Who has ownership of the body?
The law is clear; there is no right to ownership of a body, and you cannot dispose of your own body in your Will. The law recognises a right to possess the body for the purpose of arranging burial or cremation. This right lies with the executor(s) in the first instance. If the deceased dies intestate, the order of priority to obtain the Grant and arrange the burial is clearly set out in Section 22 of the Non-Contentious Probate Rules 1987.
However, the Court has held that this hierarchy is subject to the following two stage test:
- Are there any special circumstances which may displace the usual priority to a Grant?
- If yes, is it expedient for the Court to pass over those with a priority?
But what if it is not an issue of who takes priority, but a disagreement between those equally entitled – such as parents?
What the Court suggests
In Hartshorne -v- Gardner  the deceased’s divorced parents could not agree on the arrangements for their son’s funeral, the father wanted the body to be buried in Kington where his son had been living with his fiancé prior to his death, whereas the mother wanted the body to be cremated 40 miles away in Worcester, where she and the father both lived.
The Court provided the following guidance when equally entitled individuals cannot agree; and considered the following factors to be of key importance:
- The deceased’s wishes;
- The wishes of family and friends;
- The place the deceased was most closely connected with; and
- The practicalities of arranging the funeral.
What about cremations?
Cremation presents a further layer of complexity.
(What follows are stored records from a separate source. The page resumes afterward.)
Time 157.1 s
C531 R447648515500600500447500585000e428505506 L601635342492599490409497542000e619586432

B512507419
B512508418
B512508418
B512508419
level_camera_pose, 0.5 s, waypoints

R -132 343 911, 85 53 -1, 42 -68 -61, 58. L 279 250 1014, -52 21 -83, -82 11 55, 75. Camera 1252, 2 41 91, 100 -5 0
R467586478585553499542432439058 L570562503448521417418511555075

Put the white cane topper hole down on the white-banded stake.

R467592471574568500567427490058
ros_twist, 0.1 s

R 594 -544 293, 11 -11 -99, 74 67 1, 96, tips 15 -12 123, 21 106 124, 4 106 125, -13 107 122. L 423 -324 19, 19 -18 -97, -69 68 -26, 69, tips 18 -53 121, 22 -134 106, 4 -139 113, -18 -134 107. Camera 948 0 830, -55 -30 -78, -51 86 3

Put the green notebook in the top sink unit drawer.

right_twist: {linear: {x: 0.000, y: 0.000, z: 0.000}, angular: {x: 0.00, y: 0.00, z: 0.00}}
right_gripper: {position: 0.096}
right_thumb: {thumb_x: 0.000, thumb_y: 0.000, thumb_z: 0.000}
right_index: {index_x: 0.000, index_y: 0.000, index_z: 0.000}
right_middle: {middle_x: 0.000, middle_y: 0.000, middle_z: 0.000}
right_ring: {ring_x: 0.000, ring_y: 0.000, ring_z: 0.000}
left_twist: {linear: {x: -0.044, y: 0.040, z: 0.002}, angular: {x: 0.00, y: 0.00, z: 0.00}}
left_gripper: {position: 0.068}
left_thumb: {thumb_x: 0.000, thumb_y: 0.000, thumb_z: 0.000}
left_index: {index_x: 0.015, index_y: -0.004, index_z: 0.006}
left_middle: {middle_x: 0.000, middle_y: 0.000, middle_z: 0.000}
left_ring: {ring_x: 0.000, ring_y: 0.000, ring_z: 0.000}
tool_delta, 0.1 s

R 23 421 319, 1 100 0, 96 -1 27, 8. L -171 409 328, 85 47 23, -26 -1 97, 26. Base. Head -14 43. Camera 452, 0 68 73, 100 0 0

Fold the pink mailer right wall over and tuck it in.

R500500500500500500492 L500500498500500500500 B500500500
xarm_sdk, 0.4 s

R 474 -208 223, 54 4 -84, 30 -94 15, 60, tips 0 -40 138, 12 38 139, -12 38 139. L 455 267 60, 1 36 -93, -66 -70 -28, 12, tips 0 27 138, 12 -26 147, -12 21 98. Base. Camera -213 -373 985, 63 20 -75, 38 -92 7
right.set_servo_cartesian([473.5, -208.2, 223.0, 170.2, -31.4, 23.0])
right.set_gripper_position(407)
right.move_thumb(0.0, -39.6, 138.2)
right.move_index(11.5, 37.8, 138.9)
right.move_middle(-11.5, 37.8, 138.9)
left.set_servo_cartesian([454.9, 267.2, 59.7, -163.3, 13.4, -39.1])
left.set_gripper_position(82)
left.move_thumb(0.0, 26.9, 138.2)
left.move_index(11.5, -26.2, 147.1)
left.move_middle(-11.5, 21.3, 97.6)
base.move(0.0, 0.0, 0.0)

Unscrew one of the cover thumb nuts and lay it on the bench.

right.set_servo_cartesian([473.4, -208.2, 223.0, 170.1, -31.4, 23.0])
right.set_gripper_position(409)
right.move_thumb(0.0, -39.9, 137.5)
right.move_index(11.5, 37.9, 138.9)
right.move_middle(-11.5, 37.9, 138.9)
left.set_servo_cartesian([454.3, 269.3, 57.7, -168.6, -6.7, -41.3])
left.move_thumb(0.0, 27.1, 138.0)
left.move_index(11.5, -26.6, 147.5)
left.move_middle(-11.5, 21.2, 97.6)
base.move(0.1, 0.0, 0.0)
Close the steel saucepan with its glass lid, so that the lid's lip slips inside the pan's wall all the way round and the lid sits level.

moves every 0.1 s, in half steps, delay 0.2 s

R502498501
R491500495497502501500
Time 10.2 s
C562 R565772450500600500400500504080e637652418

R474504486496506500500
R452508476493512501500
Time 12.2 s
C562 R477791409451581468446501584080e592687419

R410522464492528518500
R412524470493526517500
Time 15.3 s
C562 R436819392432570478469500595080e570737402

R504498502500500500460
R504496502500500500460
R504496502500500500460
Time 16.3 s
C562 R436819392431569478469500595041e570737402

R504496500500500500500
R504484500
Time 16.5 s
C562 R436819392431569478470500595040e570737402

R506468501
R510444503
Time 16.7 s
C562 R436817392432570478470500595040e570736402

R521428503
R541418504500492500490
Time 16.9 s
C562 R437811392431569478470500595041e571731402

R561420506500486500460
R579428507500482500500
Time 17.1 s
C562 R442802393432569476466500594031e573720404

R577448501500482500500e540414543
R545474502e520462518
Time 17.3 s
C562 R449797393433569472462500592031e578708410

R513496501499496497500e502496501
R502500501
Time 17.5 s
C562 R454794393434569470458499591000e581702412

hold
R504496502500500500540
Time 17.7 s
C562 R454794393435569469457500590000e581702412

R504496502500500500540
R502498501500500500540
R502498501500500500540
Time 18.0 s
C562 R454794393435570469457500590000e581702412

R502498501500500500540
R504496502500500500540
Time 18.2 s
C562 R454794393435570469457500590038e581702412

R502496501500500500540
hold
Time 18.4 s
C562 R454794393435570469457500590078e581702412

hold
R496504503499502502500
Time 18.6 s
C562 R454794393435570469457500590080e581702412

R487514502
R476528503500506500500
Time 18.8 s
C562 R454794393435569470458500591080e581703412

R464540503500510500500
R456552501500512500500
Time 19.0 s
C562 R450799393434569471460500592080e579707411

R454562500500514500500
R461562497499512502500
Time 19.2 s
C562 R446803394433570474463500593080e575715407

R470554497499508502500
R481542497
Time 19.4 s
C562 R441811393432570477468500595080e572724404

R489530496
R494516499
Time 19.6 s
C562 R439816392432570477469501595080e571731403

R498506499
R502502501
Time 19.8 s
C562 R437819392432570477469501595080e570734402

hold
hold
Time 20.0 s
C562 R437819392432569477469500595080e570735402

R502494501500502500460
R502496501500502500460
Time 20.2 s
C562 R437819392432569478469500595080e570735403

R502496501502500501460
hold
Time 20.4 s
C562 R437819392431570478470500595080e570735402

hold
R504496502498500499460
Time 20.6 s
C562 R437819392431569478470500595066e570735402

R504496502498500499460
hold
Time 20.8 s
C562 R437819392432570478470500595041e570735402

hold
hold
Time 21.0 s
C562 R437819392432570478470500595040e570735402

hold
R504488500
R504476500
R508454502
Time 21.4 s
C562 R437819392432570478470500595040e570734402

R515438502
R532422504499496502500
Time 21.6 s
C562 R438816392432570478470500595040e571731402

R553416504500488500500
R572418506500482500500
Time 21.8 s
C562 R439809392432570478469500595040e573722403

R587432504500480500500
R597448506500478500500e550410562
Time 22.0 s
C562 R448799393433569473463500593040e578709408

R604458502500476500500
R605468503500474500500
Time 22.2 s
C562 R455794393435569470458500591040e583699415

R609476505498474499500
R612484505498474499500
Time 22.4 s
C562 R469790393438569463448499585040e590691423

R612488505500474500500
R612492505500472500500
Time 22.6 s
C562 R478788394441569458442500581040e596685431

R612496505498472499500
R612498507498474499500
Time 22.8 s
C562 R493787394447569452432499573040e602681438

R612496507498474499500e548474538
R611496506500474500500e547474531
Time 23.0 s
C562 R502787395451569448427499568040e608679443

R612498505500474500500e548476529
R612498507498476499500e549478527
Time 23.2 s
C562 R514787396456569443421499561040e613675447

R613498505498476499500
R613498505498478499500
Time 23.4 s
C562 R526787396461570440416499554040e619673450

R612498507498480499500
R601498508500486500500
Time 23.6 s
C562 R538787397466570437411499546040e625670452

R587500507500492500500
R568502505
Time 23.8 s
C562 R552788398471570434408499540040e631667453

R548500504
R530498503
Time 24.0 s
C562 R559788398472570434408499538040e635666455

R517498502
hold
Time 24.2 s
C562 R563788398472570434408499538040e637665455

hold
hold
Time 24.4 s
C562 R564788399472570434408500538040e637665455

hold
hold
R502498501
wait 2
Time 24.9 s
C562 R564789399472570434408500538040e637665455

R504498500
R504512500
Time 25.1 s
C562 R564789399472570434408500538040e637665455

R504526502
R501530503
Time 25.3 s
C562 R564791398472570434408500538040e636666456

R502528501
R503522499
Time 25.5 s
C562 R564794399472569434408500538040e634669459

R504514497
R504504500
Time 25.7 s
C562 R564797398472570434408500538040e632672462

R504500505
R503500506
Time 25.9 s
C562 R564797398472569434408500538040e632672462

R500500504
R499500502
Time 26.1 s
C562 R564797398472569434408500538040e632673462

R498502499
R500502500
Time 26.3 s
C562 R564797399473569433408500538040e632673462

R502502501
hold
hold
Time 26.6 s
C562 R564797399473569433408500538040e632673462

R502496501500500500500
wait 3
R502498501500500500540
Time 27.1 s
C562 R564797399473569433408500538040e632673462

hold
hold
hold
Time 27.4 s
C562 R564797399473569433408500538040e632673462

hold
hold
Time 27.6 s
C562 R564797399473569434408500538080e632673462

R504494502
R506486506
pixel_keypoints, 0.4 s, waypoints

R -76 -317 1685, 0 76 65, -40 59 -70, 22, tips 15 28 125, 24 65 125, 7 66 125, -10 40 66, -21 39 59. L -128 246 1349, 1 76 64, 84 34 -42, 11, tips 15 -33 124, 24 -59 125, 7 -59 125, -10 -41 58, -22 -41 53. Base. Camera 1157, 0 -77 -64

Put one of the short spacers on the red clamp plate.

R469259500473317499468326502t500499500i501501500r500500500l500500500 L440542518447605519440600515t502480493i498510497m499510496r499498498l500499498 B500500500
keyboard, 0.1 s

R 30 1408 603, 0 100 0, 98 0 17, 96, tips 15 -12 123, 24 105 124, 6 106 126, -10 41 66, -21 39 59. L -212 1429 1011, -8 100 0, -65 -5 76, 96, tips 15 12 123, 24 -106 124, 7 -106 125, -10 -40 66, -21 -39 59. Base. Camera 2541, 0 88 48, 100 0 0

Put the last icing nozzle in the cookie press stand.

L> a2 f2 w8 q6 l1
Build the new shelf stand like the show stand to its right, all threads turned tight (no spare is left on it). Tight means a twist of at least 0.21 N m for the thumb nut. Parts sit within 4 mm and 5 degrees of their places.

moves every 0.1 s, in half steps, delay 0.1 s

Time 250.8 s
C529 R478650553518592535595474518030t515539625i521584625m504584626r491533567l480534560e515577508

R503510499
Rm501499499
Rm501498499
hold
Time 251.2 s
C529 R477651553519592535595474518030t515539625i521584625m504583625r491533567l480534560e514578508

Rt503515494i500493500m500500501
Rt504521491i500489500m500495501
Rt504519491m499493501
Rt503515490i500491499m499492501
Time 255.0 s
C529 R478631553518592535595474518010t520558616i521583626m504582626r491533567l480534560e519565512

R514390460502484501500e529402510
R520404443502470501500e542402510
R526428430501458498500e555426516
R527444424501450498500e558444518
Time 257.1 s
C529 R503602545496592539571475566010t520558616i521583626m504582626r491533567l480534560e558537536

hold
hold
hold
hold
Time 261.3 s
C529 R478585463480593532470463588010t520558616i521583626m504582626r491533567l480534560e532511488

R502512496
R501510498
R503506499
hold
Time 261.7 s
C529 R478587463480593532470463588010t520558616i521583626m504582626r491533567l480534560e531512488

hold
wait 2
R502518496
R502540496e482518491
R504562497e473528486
The Cremation (England and Wales) Regulations 2008 govern the law of cremation. Regulation 15 sets out that the application for cremation may be made by the following:
- An executor of the deceased person; or
- A near relative who is aged over 16. This includes widows, widowers, surviving civil partners, parents, children or other relatives usually residing with the deceased.
The inclusion of a “near relative” by Regulation 15 welcomes a new party to the dispute.
So, what now?
As can be seen, in the ordinary course of events, there is always uncertainty as to who is entitled to direct the funeral arrangements and how the body is to be disposed of. Given the current lockdown, and requirements for social distancing, any decisions could become even more difficult and fractious. Having regard to the anticipated surge in deaths and the concerns over the disposal of contaminated bodies, this may create further problems and distress. Indeed, this is at a time when the Courts are under extreme pressure, not least in having to get to grips with virtual hearings, and have limited time to deal with such disputes; and funeral directors may be unwilling, and perhaps unable, to retain contaminated bodies whilst the parties seek a resolution.
Clearly, the situation is changing on a daily basis. It is a possibility that the Government may implement stricter regulations, directing how bodies are disposed of and/or prevent attendance at funerals. However, until that time, it can be a real challenge to navigate through such disputes, particularly when such stringent social measures exist.
What should be done if a dispute arises?
It is all the more important to have dialogue with loved ones over your desired arrangements whilst you are healthy as this terrible virus can immobilise you so quickly. However, should a dispute arise, I would strongly advocate the use of mediation which can be very effectively dealt with remotely using straight forward IT. These disputes frequently involve historic issues and entrenched views, and long-held grievances between the parties are common. The use of mediation allows these issues to be properly aired in a managed way which can empower the parties to reach a resolution that is often outside of the Court’s powers and certainly far quicker than through litigation.